- Court: United States Court of Appeals for the Fourth Circuit
- Full case name: Kowalski v. Berkeley County Schools
- Argued: March 25 2011
- Decided: July 27 2011
- Citation: 652 F.3d 565

Case history
- Procedural history: Affirmed decision for the defendants from 2009 WL 10675108 (N.D. W.Va. 2000)

Holding
- The defendants did not violate the plaintiff's First Amendment free speech rights.

Case opinions
- Majority: Paul V. Niemeyer

Laws applied
- First Amendment to the United States Constitution

= Kowalski v. Berkeley County Schools =

Kowalski v. Berkeley County Schools, 652 F.3d 565 (2011), was a freedom of speech case of the United States Court of Appeals for the Fourth Circuit concerning the online speech of a public school student.
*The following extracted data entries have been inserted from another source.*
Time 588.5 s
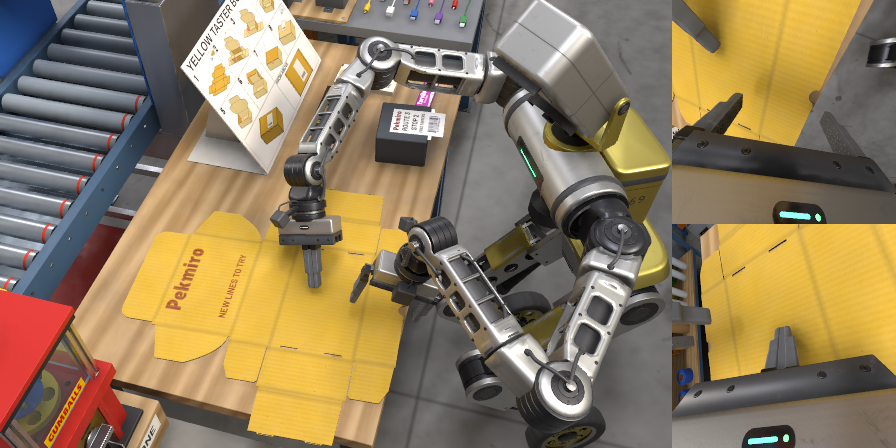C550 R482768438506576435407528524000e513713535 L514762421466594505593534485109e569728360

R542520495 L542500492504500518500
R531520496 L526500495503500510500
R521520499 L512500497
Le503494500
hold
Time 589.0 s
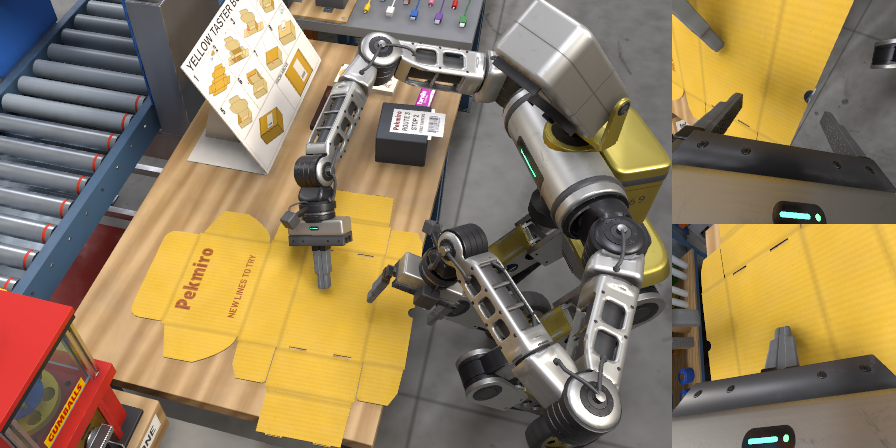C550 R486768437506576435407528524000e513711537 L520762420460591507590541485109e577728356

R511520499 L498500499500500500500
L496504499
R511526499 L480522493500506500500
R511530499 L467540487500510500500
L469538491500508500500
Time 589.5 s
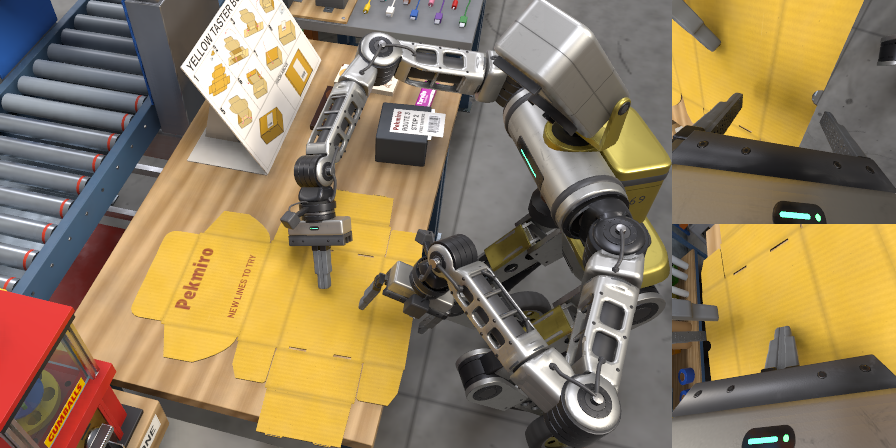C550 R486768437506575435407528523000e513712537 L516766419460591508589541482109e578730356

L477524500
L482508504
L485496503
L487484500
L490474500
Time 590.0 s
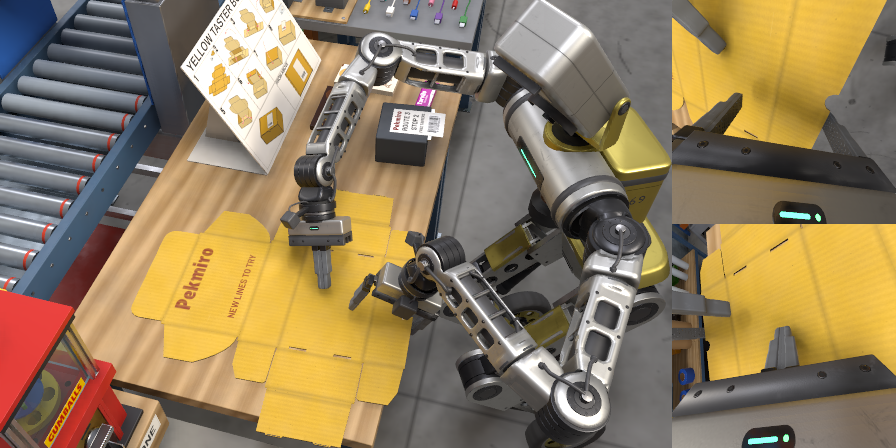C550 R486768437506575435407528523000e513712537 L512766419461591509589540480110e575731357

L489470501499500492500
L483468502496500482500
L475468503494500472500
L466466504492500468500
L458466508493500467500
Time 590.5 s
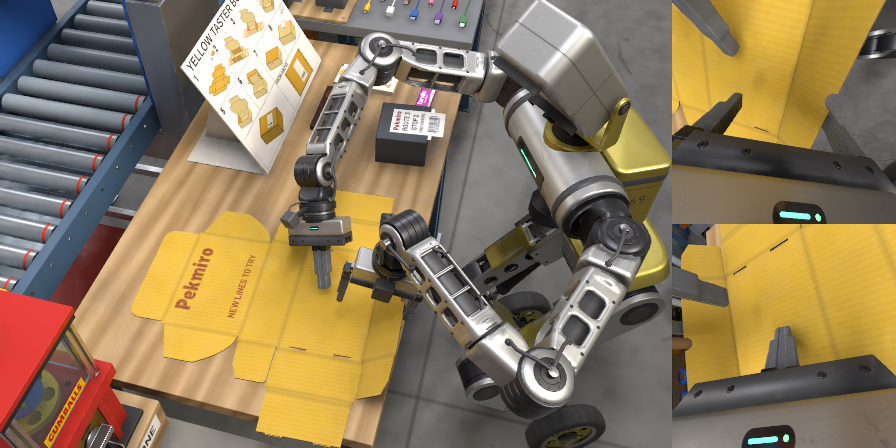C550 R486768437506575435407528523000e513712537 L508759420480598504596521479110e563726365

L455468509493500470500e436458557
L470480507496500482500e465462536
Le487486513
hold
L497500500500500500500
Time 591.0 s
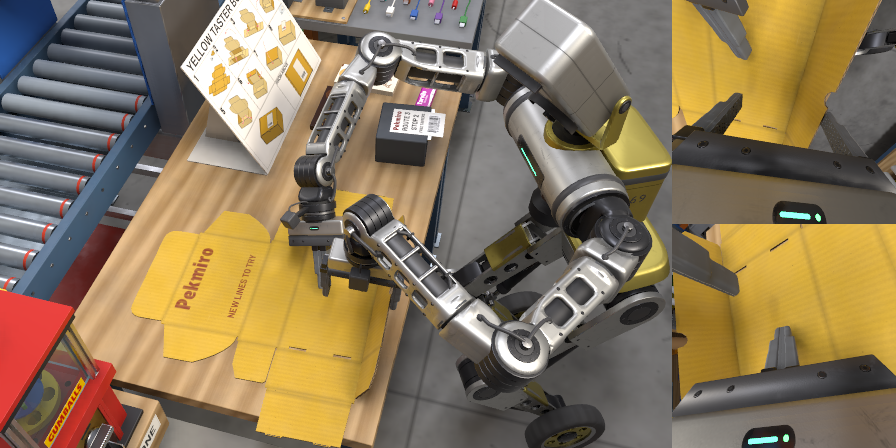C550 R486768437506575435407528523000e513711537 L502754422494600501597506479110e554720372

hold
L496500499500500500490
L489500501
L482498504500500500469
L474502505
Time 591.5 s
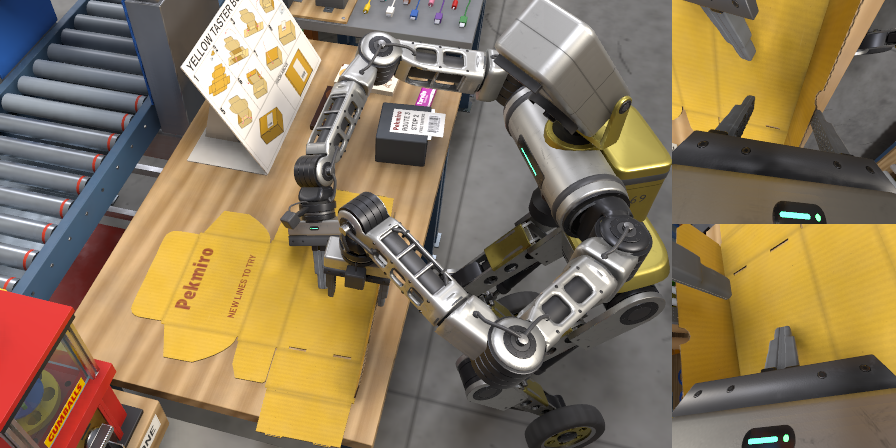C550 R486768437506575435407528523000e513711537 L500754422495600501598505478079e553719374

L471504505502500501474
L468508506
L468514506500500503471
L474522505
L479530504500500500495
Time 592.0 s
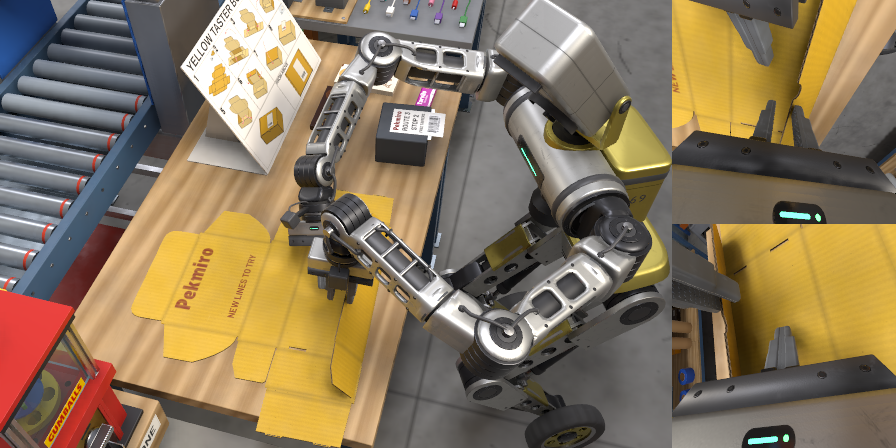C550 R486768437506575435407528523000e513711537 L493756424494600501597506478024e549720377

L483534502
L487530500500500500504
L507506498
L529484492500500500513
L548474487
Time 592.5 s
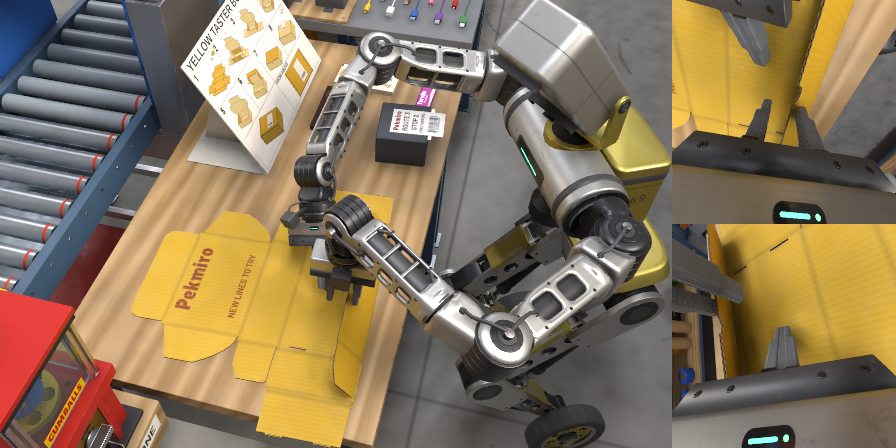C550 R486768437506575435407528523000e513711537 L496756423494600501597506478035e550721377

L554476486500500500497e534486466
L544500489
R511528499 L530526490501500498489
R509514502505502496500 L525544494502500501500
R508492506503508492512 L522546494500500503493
The appeals court affirmed the decision of the district court that the student's suspension for online harassment of a fellow student was constitutional.

==Background==
When Kara Kowalski was a senior at Musselman High School in Berkeley County, West Virginia, school officials suspended her for five days for creating and maintaining a MySpace profile called S.A.S.H., which Kowalski claimed stood for "Students Against Sluts Herpes". A classmate claimed that the acronym actually stood for "Students Against Shay's Herpes", and that the page was largely dedicated to ridiculing a fellow student (known only as Shay N.). Kowalski was suspended after Shay N. and her parents complained to the principal of the school.
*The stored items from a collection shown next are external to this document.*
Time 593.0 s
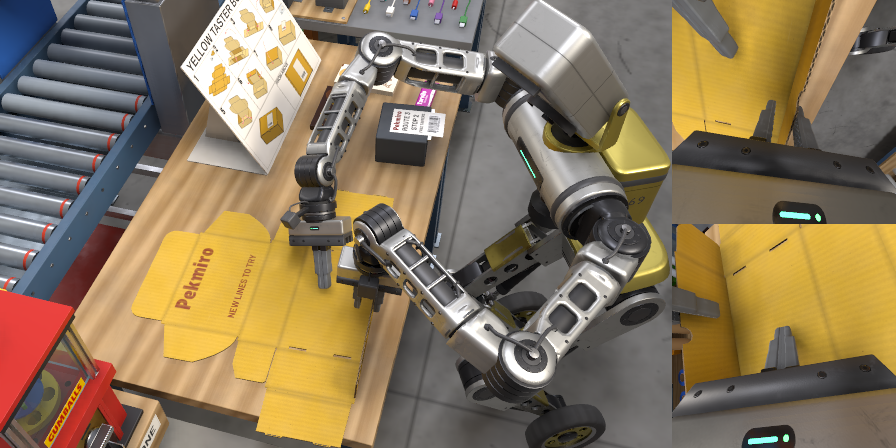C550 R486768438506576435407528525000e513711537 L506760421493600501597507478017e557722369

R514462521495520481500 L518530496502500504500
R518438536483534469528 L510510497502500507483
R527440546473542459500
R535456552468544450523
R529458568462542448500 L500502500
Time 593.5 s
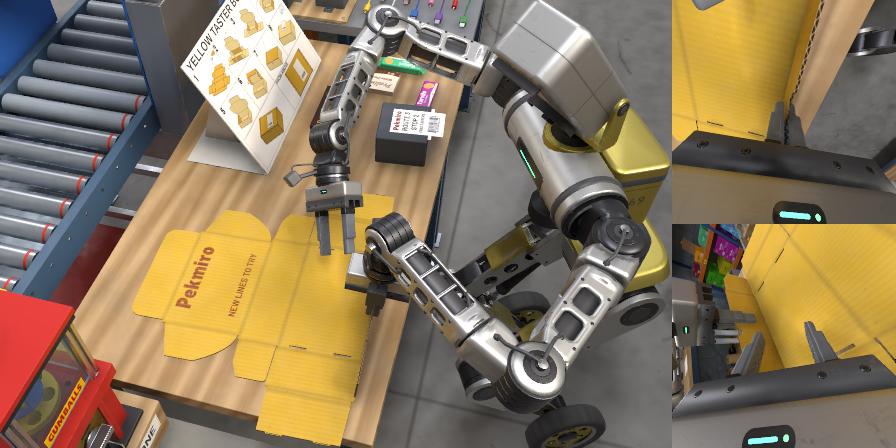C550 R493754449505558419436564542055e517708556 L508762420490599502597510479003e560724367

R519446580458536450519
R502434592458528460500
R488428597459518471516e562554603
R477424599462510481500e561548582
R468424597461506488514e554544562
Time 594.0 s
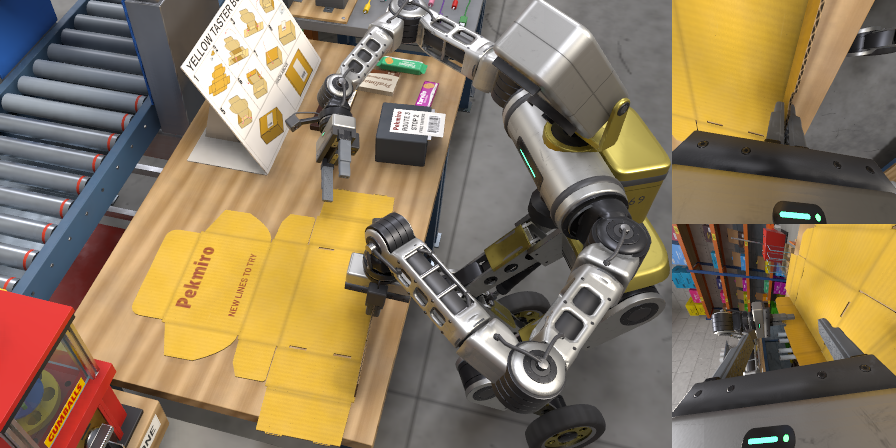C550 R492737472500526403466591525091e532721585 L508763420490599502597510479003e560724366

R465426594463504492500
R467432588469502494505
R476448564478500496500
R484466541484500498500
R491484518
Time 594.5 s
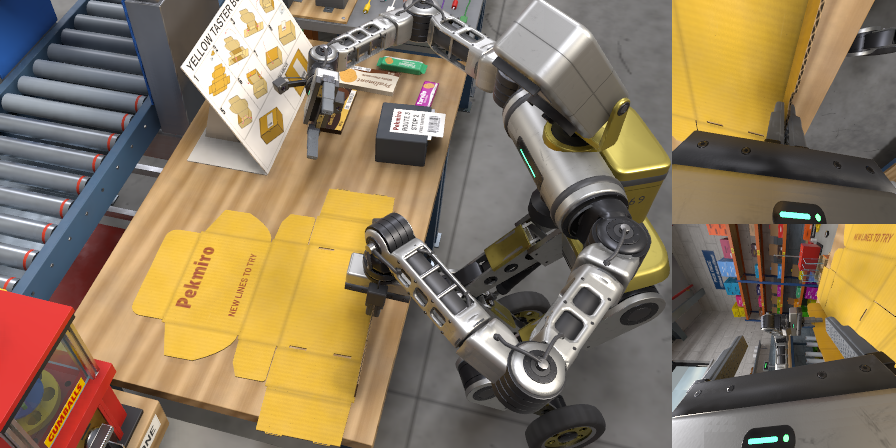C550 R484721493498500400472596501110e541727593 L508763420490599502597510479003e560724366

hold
Kowalski sued the school district under the United States civil code, claiming that her suspension was a retaliation for her speech and therefore a violation of her First Amendment rights. Kowalski also claimed that the school's code of conduct deprived her of due process rights to appeal her suspension, while the suspension caused her emotional distress.

Kowalski argued that her use of the MySpace page was not a school-related activity and her expression did not occur on school grounds. Therefore it was "private out-of-school speech" that did not cause an in-school disruption of the type that officials could restrict per the Tinker v. Des Moines Independent Community School District precedent. The school district argued that Kowalski could be suspended because her speech specifically targeted her fellow student Shay N., possibly disrupting that student's education experience. The school also cited its own code of conduct that forbade harassment of fellow students.
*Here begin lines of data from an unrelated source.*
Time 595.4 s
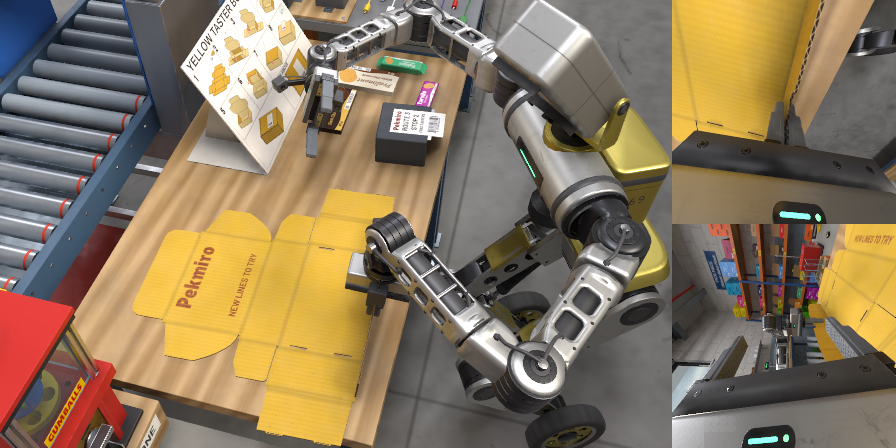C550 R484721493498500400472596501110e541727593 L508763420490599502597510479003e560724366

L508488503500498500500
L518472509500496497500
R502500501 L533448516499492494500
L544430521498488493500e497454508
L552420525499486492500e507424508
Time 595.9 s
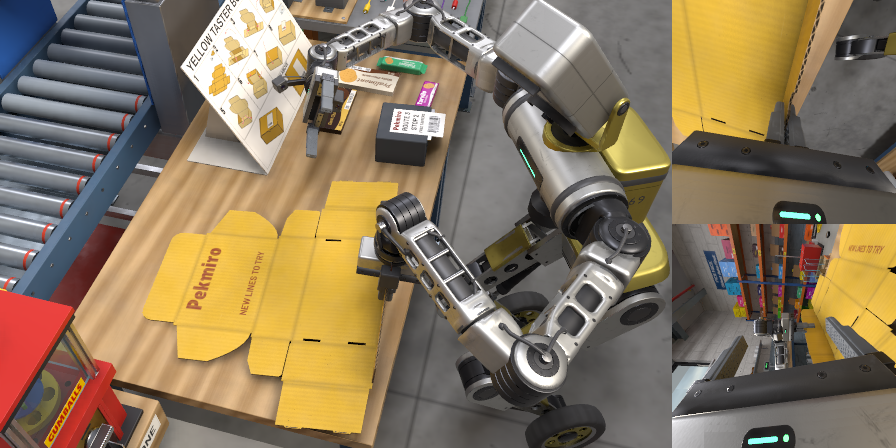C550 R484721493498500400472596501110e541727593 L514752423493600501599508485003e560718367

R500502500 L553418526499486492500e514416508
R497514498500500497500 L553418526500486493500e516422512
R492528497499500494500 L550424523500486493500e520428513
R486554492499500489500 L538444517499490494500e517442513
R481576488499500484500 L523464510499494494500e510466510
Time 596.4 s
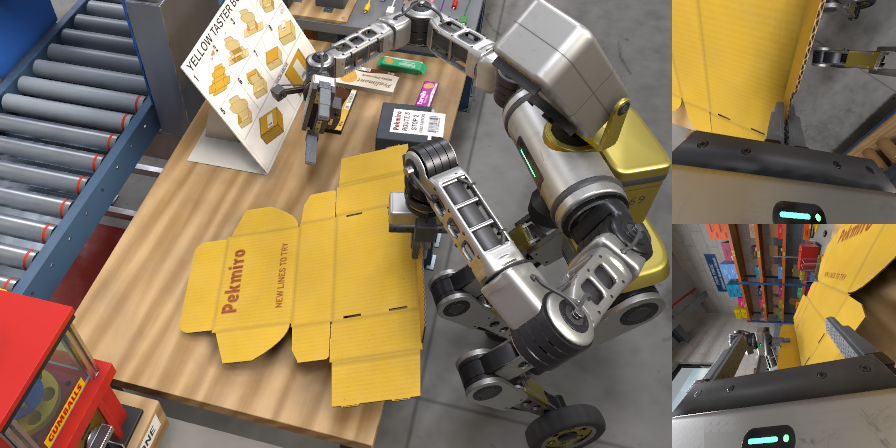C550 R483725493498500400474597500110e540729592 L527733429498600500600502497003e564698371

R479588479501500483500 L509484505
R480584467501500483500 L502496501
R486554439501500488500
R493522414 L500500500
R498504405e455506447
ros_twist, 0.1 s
In 2009, the district court ruled that the suspension did not violate Kowaski's constitutional rights because it caused in-school disruptions and invited harassment of other students. Kowalski appealed this decision to the Fourth Circuit.

==Opinion==
The Fourth Circuit set to determine whether Kowalski's speech fell within the school’s legitimate interest in maintaining order and protecting the well-being and educational rights of its students. Per the Tinker precedent, public schools may restrict student speech that disrupts the educational environment; and per Bethel v. Fraser, schools can restrict student speech that is "lewd and vulgar".

The circuit court found that Kowalski's speech fell within the bounds of both of these precedents, because it caused a disruption that does not qualify for First Amendment protection per the Tinker precedent. The MySpace page functioned as a platform for students to direct verbal attacks, defamatory statements, and vulgar labels toward a classmate, and the court held that this was speech that public school officials are not required to tolerate. The court also cited a Sixth Circuit precedent affirming the ability of public schools to prevent or punish speech-related harassment of students. Despite the fact that Kowalski created the MySpace page outside of school grounds, this was found to be in-school speech due to the disruption it caused within the school as Shay N. was targeted for harassment.

Ultimately, the circuit court affirmed the district court ruling, holding that the school’s punishment of Kowalski for her home-based online harassment of Shay N. was permissible and not a violation of Kowalski’s First Amendment free speech rights. Kowalski's claim that the school's code of conduct had deprived her of due process was rejected by the court because all students had been made aware of the code and its requirements, while such a code is permitted to be flexible and does not require the specificity of a criminal code. Kowalski's claim of intentional infliction of emotional distress by the school district was also rejected because under West Virginia law, there was no evidence that her safety was at risk.

Kowalski appealed the ruling to the United States Supreme Court, but certiorari was rejected.

==Impact==
Kowalski v. Berkeley County Schools has been cited as an important precedent for the law of cyberbullying in public schools, though some commentators claim that the ruling restricts student speech rights and causes confusion on the matter of speech that takes place outside of school grounds. Such confusion can be seen in the contradictory ruling by the Third Circuit in Layshock v. Hermitage School District. That contradiction was partially, but not completely, resolved by the U.S. Supreme Court in 2021 in Mahanoy Area School District v. B.L.